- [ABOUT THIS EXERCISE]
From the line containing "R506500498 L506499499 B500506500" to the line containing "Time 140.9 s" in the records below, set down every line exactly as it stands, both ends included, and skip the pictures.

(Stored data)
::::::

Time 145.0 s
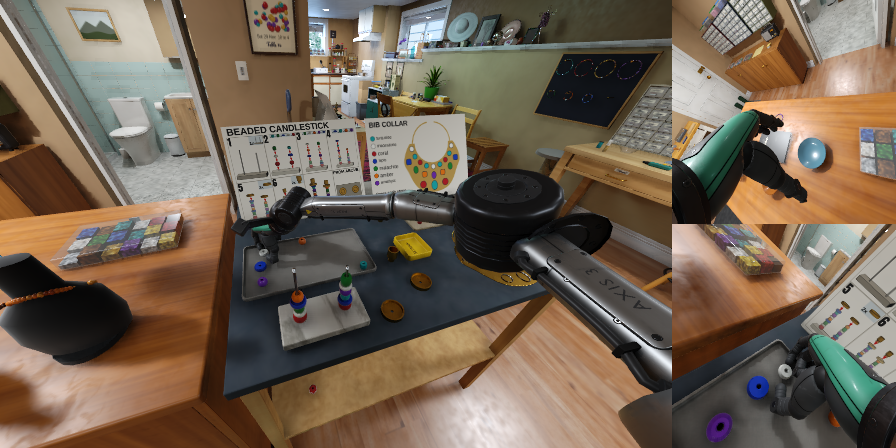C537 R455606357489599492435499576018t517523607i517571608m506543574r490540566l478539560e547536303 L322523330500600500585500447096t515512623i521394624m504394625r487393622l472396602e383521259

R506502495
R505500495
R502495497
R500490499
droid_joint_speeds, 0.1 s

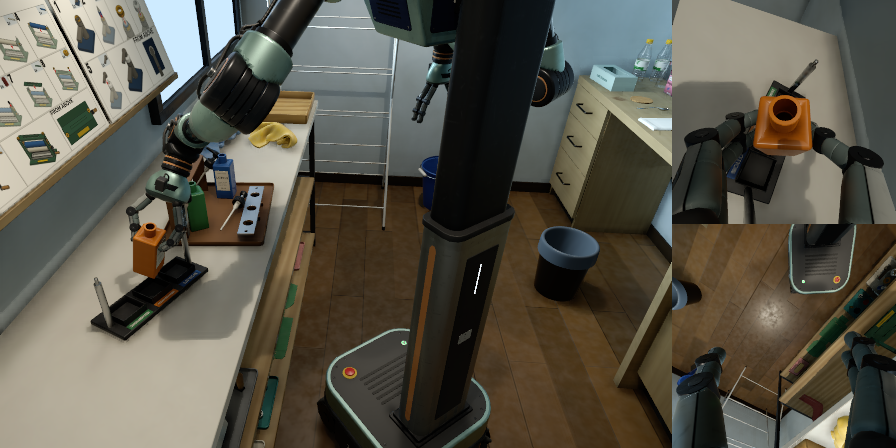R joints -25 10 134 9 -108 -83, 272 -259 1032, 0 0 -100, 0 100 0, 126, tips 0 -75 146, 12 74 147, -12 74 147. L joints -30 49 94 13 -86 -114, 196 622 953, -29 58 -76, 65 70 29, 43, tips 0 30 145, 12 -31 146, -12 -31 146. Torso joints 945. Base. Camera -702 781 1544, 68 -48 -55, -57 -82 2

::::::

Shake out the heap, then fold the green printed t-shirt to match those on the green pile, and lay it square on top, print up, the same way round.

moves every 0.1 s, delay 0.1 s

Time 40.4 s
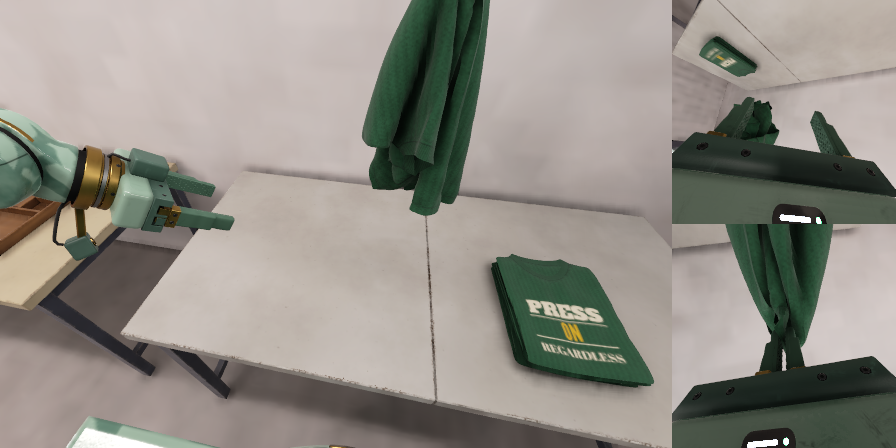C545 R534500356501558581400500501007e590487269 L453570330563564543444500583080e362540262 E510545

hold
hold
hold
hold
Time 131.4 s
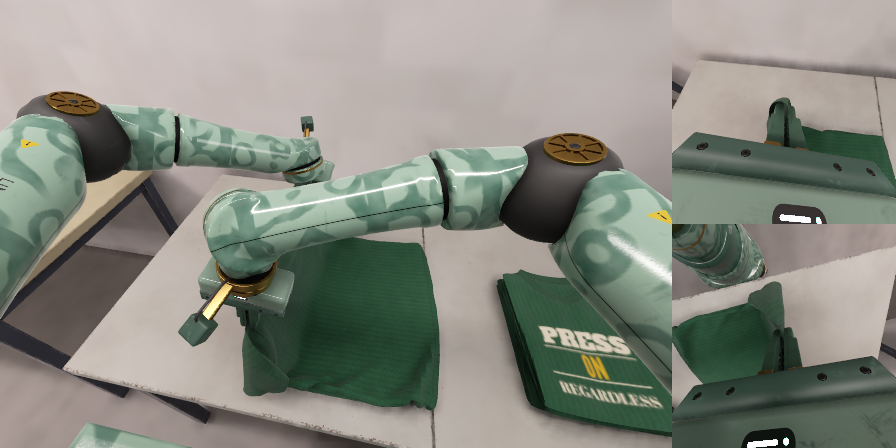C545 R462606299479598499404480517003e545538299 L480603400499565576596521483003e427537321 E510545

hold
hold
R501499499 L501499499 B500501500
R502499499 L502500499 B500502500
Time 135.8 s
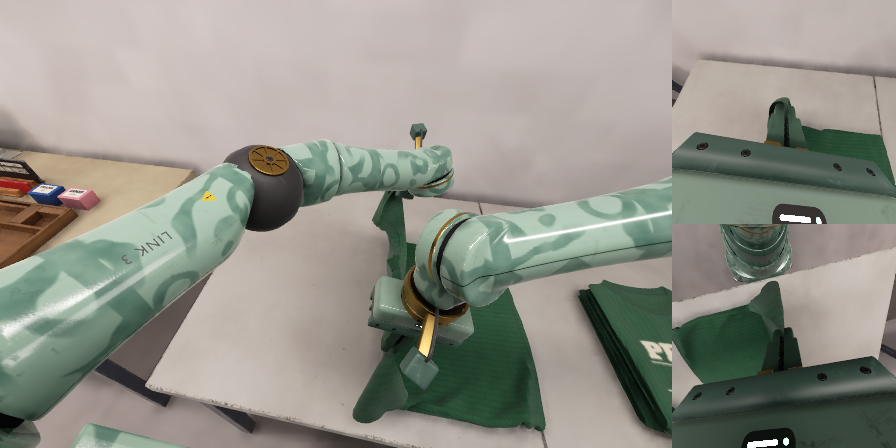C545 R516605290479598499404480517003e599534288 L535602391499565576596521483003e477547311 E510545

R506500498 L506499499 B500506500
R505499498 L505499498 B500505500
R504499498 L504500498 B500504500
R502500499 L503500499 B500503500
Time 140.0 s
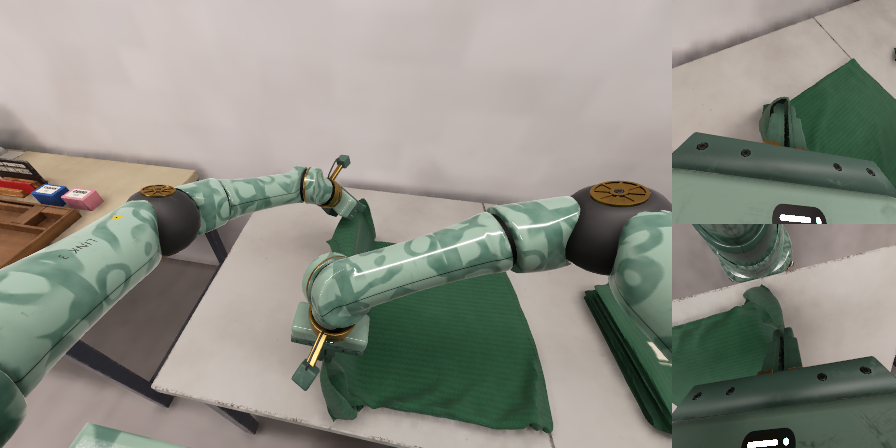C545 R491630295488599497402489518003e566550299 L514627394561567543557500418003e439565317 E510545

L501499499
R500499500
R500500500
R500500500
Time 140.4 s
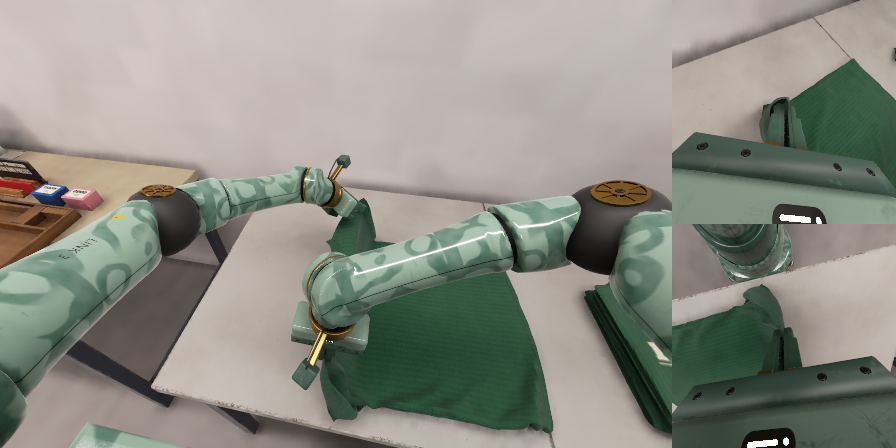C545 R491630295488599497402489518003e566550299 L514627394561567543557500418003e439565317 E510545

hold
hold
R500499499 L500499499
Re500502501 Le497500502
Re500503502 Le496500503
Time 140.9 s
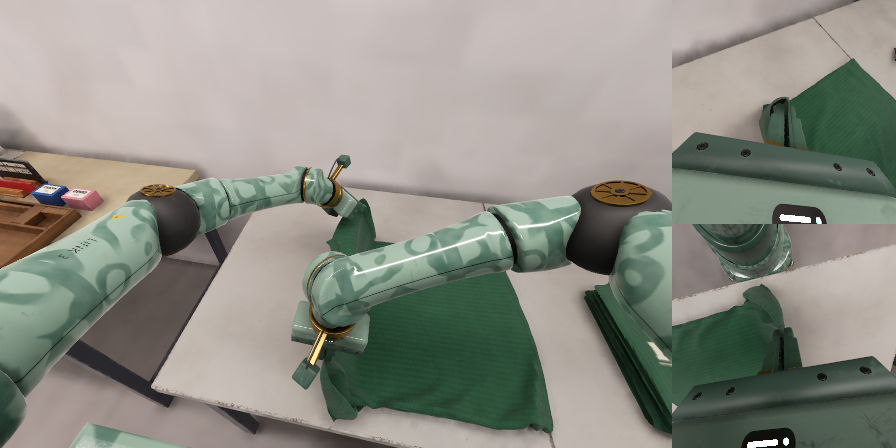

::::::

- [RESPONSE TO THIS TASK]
R506500498 L506499499 B500506500
R505499498 L505499498 B500505500
R504499498 L504500498 B500504500
R502500499 L503500499 B500503500
Time 140.0 s
C545 R491630295488599497402489518003e566550299 L514627394561567543557500418003e439565317 E510545

L501499499
R500499500
R500500500
R500500500
Time 140.4 s
C545 R491630295488599497402489518003e566550299 L514627394561567543557500418003e439565317 E510545

hold
hold
R500499499 L500499499
Re500502501 Le497500502
Re500503502 Le496500503
Time 140.9 s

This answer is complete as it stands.